A Pennsylvania appeals court has ruled that officials can deny mail-in ballots that do not have handwritten dates on the outside of the envelopes.

On Wednesday, the Third Circuit Court of Appeals issued a split decision upholding the mandate of requiring the date to be handwritten on mail-in ballots’ return envelopes — a mandate that resulted in thousands of ballots being deemed invalid in the 2022 midterm election.

This ruling overturned a previous decision from a lower court judge, who ruled in November 2023 that mail-in ballots should still be counted as legal votes even without the proper dates, as long as they are received in time. In the ruling, U.S. District Judge Susan Paradise Baxter — who was initially nominated to her position by former President Barack Obama and later renominated by former President Donald Trump in a bipartisan package of nominees after Obama’s nomination expired — claimed that the envelope date was unrelated to determining whether a ballot was legal.

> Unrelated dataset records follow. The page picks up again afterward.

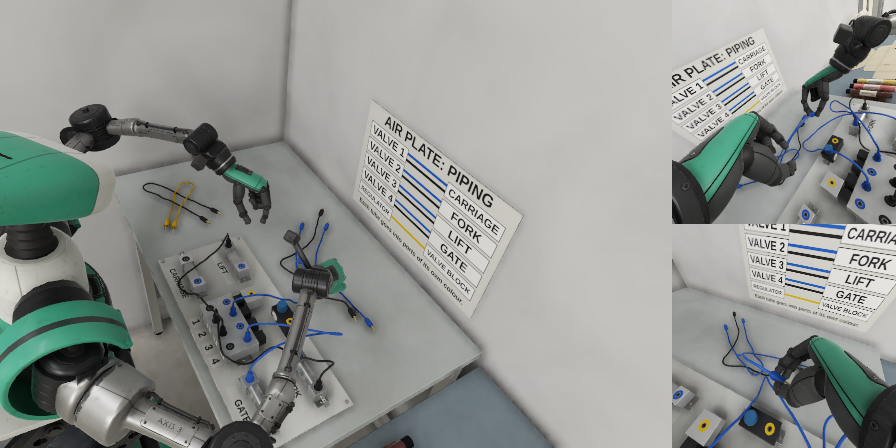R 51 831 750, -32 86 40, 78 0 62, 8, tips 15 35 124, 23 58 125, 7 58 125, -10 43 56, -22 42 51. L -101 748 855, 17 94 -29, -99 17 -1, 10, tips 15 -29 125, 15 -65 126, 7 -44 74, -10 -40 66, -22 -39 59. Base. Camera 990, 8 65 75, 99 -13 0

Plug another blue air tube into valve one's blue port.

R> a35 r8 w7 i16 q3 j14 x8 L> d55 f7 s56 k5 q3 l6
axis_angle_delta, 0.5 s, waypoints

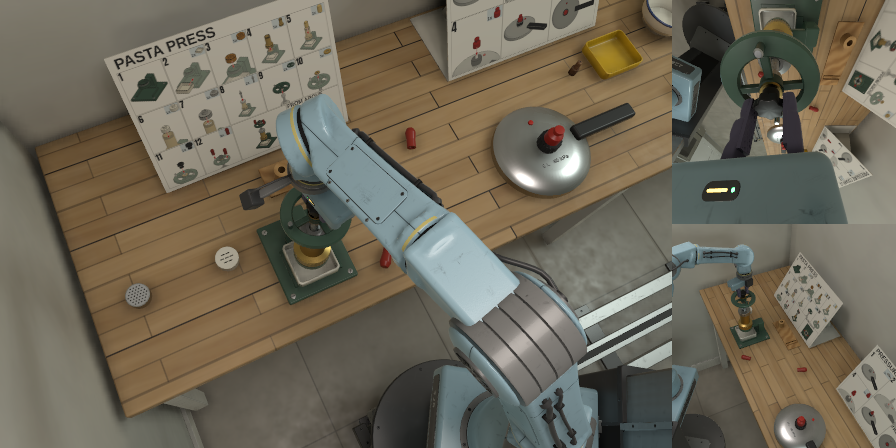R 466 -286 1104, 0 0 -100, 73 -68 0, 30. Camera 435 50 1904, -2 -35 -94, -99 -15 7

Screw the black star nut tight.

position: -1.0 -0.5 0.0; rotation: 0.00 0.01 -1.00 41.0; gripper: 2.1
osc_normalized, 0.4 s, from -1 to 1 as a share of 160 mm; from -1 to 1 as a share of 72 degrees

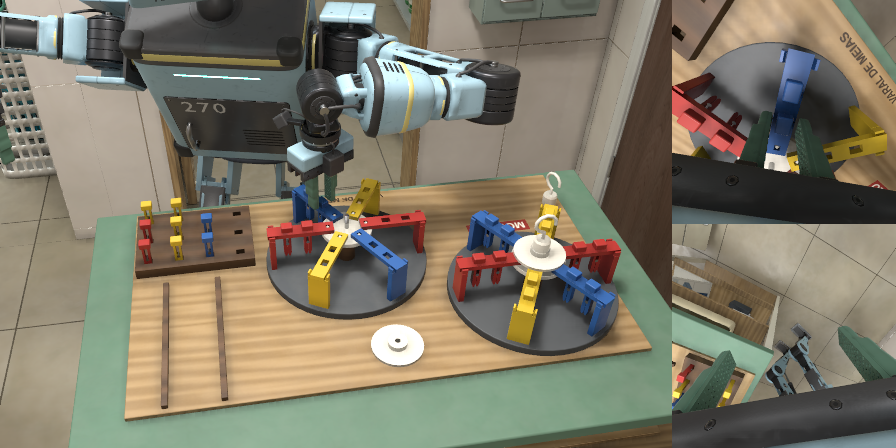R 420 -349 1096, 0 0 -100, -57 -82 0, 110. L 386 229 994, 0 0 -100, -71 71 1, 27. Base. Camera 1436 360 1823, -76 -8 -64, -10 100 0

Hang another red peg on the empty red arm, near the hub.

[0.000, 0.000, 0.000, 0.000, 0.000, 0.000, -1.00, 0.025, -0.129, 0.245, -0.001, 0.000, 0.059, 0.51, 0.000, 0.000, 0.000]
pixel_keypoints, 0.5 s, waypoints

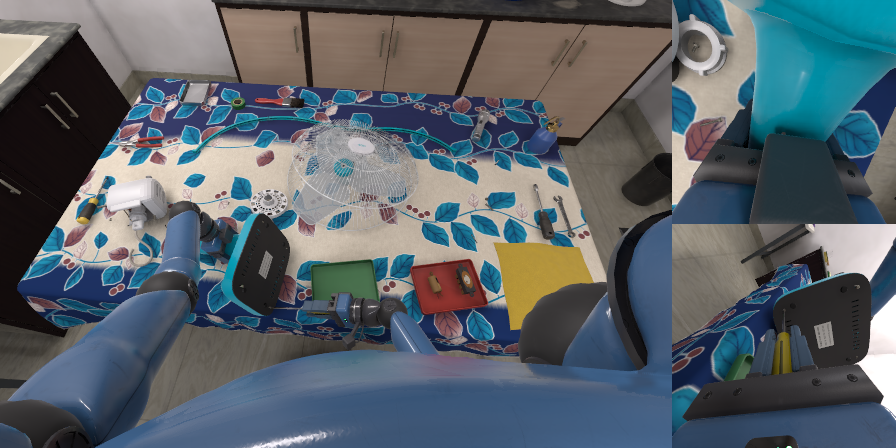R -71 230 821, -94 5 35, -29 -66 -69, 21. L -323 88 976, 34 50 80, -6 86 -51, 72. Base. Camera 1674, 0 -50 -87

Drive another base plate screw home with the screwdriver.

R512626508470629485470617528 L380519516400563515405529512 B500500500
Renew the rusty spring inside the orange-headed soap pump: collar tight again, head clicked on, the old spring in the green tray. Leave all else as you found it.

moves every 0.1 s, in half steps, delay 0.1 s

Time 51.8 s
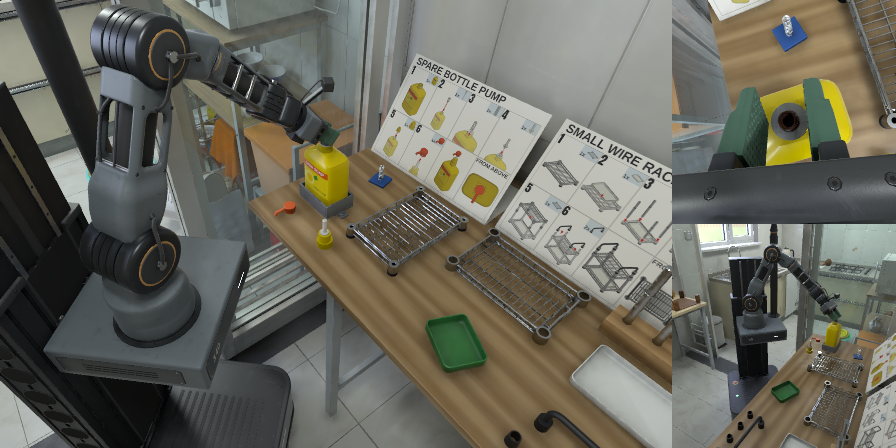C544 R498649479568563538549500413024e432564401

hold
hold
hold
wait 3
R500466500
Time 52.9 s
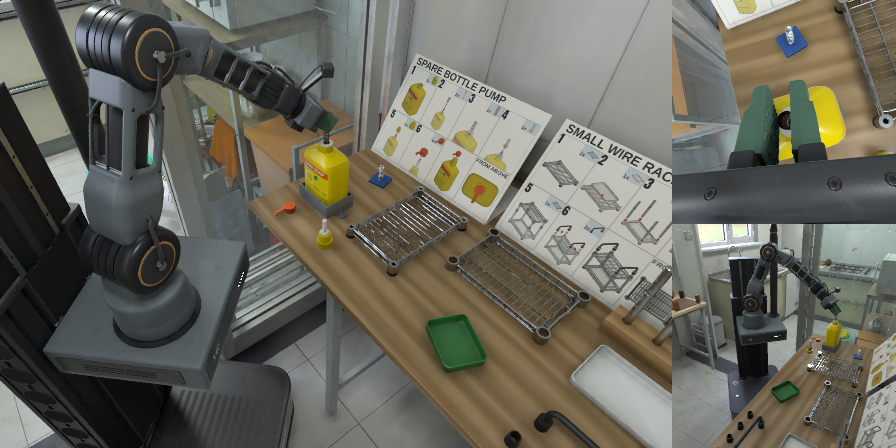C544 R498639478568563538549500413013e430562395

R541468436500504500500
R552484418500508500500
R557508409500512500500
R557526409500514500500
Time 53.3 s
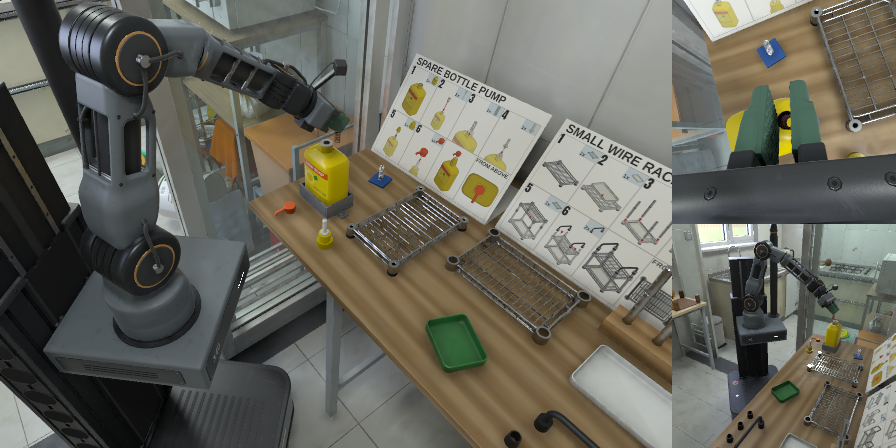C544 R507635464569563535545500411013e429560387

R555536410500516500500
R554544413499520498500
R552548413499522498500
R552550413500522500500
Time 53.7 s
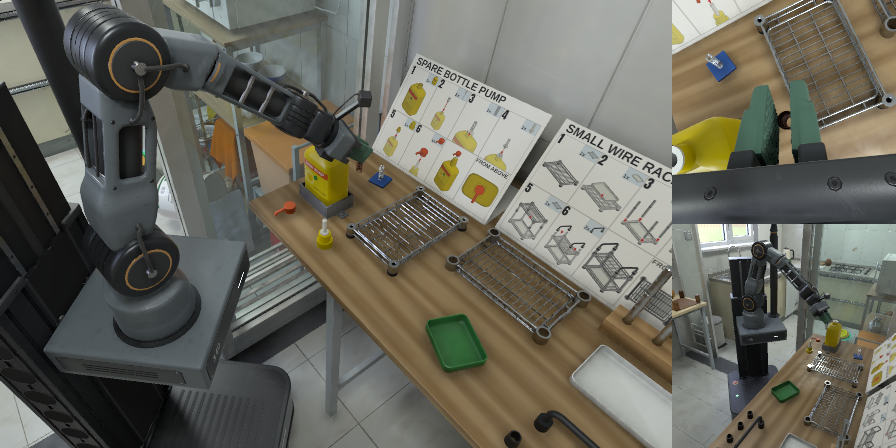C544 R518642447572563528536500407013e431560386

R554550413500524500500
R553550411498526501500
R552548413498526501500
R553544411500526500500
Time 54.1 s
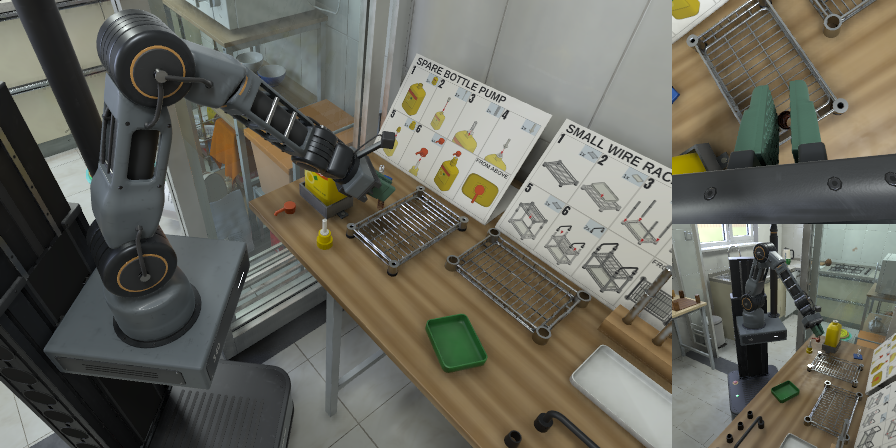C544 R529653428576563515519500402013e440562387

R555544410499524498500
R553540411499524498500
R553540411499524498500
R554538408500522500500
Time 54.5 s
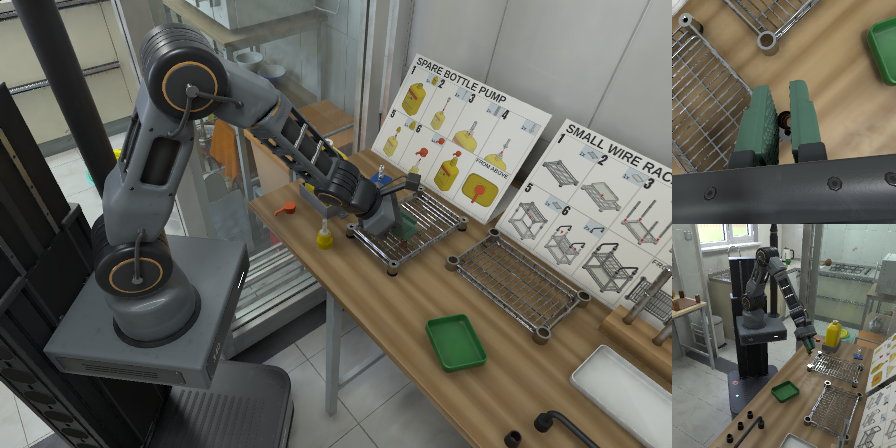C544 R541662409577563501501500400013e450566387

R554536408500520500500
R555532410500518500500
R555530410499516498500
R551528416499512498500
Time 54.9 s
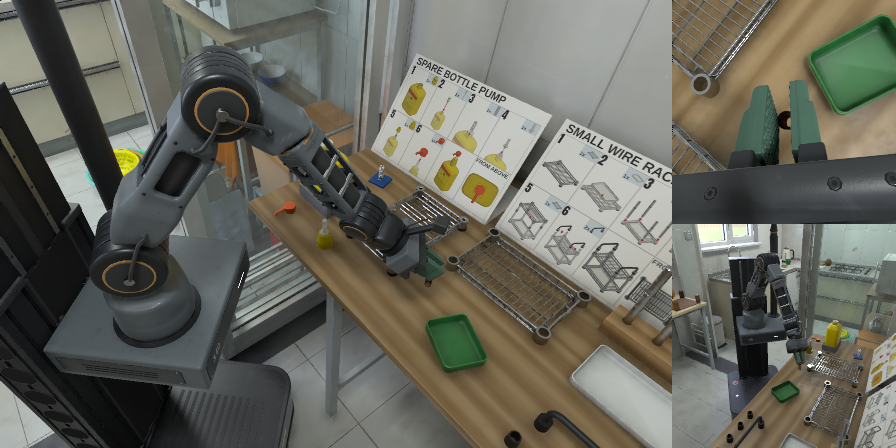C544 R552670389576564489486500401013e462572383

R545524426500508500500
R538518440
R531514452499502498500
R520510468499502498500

As Pennsylvania is considered a battleground state in the November presidential election, it is essential that the state tighten up the voting process to ensure election integrity.

Judge Thomas Ambro, of the Third Circuit Court of Appeals, explained in the ruling that the section of the 1964 Civil Rights Act that Baxter’s ruling relied upon does not pertain to ballot-casting rules such as mandating dates on envelopes, and instead “is concerned only with the process of determining a voter’s eligibility to cast a ballot.”

“The Pennsylvania General Assembly has decided that mail-in voters must date the declaration on the return envelope of their ballot to make their vote effective,” he wrote. “The Supreme Court of Pennsylvania unanimously held this ballot-casting rule is mandatory; thus, failure to comply renders a ballot invalid under Pennsylvania law.”

While the Republican National Committee (RNC) has declared the decision a “crucial victory for election integrity and voter confidence,” the left is outraged — claiming that the rule would lead to thousands of votes not being counted over a supposedly meaningless error.

“We strongly disagree with the panel majority’s conclusion that voters may be disenfranchised for a minor paperwork error like forgetting to write an irrelevant date on the return envelope of their mail ballot,” Ari Savitzky, a lawyer with the ACLU’s Voting Rights Project who argued the appeal, declared in a statement. “We are considering all of our options at this time.”